La mia situazione peggiora, credevo che crescendo sarei riuscita a superare questo problema e invece continuo ad abbuffarmi di nascosto ogni volta che sono triste, nervosa, quando non so che fare. Trovo l'unico piacere nel cibo, ma poi me ne pento e mi sento male, ma non ho il coraggio di vomitare e allora, a volte, prendo dei lassativi di nascosto, che mia madre compra per mia sorella; credo che fondamentalmente il mio problema sia la mancanza di affetto; mi capita spesso di essere invidiosa di mia sorella maggiore perchè mia madre a lei dedica tutte le sue attenzioni: le fa seguire una dieta, le consiglia gli abiti da mettere, le fa i massaggi anticellulite e a me niente.
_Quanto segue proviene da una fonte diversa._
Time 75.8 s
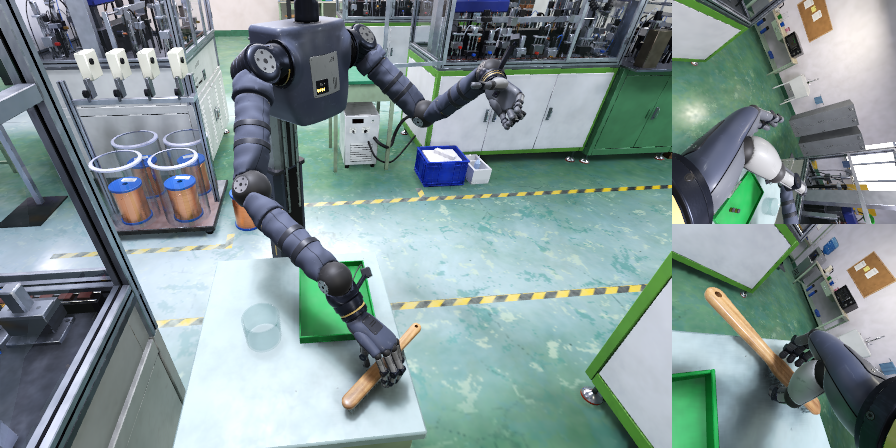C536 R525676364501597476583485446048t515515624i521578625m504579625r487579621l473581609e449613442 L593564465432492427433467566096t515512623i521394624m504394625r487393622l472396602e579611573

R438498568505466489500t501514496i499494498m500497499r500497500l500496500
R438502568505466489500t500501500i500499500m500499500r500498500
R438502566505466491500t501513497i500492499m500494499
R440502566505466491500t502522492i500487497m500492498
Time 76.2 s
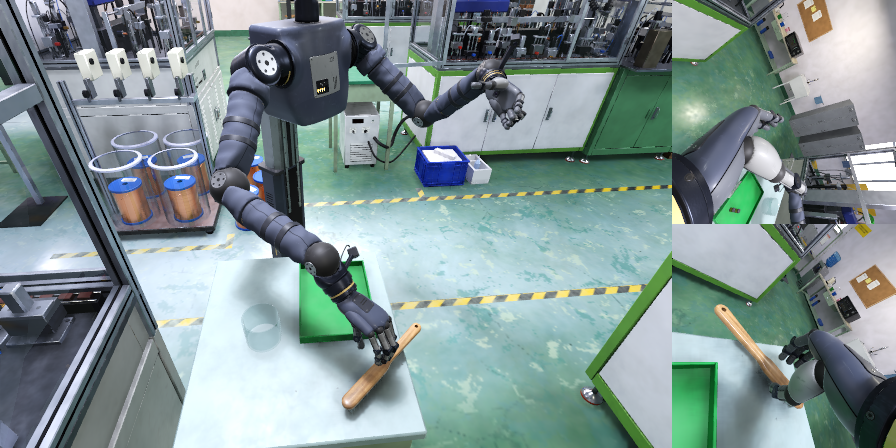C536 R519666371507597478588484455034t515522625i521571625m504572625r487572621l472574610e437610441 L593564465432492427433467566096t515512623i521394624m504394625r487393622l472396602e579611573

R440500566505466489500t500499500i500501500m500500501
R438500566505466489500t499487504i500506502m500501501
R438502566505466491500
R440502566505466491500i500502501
Vorrei tanto farle capire che anch'io esisto, ma si limita soltanto a dirmi: "vedi che ti stai facendo grossa" e a me verrebbe da urlarle: "ma non ti accorgi del perchè! Mi abbuffo e sto male in silenzio, mentre tu ti prendi cura di mia sorella", ma non ci riesco, mi manca il coraggio, non riesco a parlarle e non voglio neanche che lei sappia che sono quasi bulimica; intanto il mio peso e la cellulite aumentano sempre più e io mi sento brutta, non ho neanche il coraggio di guardarmi allo specchio. E pensare che prima avevo un fisico così bello, come sono riuscita a rovinarmi così? Vi prego aiutatemi a superare questo brutto momento e a ottenere più autostima.
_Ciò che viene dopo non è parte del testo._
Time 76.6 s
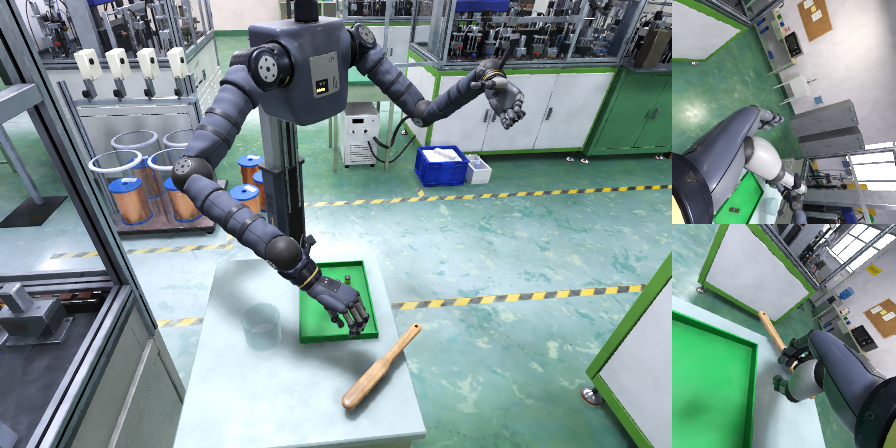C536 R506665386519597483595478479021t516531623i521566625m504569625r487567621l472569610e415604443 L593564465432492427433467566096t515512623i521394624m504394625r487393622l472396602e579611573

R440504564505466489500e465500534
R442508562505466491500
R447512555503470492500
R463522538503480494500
Cara fabi, sei così giovane che le cose si possono risolvere sicuramente e anche molto in fretta. Prima cosa è parlare con mamma e sorella. Devi dire loro cosa provi, anche se ti vergogni e ti costa molta più fatica che abbuffarti. La comunicazione di ciò che sentiamo è fondamentale, sempre nella vita. Mangiare invece di parlare è stupido, e tu stessa ne sei ben consapevole! Allora, un giorno prendi tutta la famiglia la fai sedere sul divano e chiedi un momento di attenzione. Vedrai che tutto il resto verrà da sè! Poi, insieme, cercherete una soluzione per aiutarti a non usare più il cibo come sostituto di quell'attenzione! Se ne sentirai il bisogno poi, dopo aver fatto queste cose, potrai andare con la mamma o il papà da un dietologo che ti spieghi come alimentarti in modo corretto. Un bacio.